Со времен измены Гвиневеры Артур улыбался редко, но сейчас улыбнулся:
– Обречены? Кто сказал – обречены?
– Ты, господин. И цифры.
– Тебе разве не случалось сражаться и одерживать победу при численном превосходстве врага?
– Да, господин, случалось.
– Тогда отчего бы нам не победить и на сей раз?
– Лишь глупец ищет битвы с противником более сильным, господин, – отозвался я.

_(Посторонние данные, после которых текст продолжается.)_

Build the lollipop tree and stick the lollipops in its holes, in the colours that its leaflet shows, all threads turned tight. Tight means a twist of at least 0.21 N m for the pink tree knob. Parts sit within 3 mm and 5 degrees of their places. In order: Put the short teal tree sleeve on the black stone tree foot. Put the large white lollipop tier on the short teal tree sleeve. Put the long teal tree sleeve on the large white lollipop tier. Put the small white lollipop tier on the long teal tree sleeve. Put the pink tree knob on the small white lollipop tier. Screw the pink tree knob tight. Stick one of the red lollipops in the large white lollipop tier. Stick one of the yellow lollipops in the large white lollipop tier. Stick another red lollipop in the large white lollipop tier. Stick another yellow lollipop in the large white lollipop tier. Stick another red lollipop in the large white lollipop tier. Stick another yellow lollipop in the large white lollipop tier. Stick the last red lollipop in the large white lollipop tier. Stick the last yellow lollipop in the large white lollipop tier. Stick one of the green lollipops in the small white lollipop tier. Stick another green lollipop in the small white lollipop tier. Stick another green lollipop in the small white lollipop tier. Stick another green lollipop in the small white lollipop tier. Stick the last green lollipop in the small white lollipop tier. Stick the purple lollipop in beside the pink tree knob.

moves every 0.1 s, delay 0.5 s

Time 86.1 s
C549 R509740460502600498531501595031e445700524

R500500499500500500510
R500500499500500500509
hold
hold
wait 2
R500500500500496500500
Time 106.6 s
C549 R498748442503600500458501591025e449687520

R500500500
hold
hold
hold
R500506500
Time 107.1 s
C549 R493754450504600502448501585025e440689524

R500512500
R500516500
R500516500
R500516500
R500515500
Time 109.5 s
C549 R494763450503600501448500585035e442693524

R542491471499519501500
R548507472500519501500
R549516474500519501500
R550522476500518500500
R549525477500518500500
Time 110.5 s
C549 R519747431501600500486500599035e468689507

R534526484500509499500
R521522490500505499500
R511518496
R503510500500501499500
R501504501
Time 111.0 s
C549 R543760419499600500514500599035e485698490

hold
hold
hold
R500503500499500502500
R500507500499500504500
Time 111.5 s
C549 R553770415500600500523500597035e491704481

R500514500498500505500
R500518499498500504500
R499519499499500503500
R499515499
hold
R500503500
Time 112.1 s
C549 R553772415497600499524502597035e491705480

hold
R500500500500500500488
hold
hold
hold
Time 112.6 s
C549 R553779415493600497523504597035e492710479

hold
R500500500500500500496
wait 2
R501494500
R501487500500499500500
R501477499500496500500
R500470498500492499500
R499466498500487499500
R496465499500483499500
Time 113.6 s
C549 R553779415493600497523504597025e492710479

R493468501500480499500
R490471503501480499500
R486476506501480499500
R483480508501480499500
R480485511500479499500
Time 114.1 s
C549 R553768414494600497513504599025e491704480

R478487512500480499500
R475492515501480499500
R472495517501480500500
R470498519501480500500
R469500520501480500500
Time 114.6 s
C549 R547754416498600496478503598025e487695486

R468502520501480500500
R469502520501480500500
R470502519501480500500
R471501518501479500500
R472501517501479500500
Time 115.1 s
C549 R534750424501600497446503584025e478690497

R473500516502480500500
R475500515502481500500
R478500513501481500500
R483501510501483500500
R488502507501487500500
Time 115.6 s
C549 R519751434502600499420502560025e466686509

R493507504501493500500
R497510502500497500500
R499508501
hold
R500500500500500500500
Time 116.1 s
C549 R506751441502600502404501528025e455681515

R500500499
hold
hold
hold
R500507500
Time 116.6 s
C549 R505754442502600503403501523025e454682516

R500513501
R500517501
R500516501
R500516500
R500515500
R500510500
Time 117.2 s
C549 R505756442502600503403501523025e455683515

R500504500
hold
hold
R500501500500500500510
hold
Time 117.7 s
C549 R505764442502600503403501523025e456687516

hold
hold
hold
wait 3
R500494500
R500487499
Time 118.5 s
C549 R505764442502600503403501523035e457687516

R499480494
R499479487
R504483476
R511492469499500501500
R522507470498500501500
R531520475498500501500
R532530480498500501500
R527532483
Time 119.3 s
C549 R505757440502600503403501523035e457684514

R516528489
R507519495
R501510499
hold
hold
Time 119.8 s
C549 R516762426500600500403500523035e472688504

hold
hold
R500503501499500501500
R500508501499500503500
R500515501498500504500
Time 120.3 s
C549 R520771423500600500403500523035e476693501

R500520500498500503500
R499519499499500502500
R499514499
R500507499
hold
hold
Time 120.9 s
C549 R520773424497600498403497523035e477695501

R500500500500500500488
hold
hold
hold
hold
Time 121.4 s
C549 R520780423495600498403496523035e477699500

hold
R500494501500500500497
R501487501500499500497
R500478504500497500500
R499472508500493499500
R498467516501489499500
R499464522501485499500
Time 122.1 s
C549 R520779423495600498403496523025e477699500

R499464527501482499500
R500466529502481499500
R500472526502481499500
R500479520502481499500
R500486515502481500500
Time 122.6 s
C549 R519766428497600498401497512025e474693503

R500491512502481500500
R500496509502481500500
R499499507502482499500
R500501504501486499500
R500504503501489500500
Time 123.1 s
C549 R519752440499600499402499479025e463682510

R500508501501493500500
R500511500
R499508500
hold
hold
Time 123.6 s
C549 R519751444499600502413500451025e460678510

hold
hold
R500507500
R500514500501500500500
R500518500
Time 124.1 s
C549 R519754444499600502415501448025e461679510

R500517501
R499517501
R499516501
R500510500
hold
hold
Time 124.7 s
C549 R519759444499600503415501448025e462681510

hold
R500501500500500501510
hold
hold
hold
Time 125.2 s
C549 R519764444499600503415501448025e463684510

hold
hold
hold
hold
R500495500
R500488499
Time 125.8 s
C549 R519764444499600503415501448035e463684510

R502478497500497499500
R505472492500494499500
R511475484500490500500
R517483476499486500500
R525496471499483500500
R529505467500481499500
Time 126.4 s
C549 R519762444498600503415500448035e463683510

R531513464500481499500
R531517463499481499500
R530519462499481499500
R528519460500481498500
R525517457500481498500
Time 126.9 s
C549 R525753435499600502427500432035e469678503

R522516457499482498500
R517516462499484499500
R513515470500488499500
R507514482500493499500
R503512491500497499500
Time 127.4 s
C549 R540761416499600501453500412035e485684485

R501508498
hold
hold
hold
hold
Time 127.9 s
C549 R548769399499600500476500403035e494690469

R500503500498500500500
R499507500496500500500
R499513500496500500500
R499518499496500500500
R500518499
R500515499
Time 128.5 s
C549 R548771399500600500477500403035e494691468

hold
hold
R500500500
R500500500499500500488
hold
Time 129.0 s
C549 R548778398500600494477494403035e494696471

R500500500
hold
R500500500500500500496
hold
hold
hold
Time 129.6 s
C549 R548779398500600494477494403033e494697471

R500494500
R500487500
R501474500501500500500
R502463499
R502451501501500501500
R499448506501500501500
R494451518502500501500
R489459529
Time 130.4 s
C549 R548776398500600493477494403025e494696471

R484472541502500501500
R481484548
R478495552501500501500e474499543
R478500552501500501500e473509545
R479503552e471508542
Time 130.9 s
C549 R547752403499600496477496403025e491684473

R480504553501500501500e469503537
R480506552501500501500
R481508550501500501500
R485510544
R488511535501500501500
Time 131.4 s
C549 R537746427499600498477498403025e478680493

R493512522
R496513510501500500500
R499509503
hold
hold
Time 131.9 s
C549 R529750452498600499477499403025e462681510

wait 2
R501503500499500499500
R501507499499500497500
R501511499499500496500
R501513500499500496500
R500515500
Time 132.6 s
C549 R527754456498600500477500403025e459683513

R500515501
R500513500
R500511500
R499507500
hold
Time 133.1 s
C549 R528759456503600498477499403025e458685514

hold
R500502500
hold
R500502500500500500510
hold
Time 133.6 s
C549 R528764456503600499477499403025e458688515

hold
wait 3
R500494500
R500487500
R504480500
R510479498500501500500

– Лишь глупец ищет битвы, – решительно отрезал он. – Я так вообще не рвусь сражаться по весне. Это саксы хотят сражаться, а у нас выбора нет. Поверь, Дерфель, численное превосходство врага меня тоже не радует, и я сделаю все, чтобы убедить Мэурига принять бой, но если Гвент не выступит, придется нам разгромить саксов самим. И мы это можем! Поверь, Дерфель, можем!
– Я верил в Сокровища, господин.
Артур издевательски рассмеялся резким, лающим смехом.
– Вот Сокровище, в которое верю я, – проговорил он, поглаживая рукоять Экскалибура. – А ты верь в победу, Дерфель! Если мы выйдем против саксов, заранее смирившись с поражением, они скормят наши кости волкам. Но если мы выступим как победители – то-то они взвоют!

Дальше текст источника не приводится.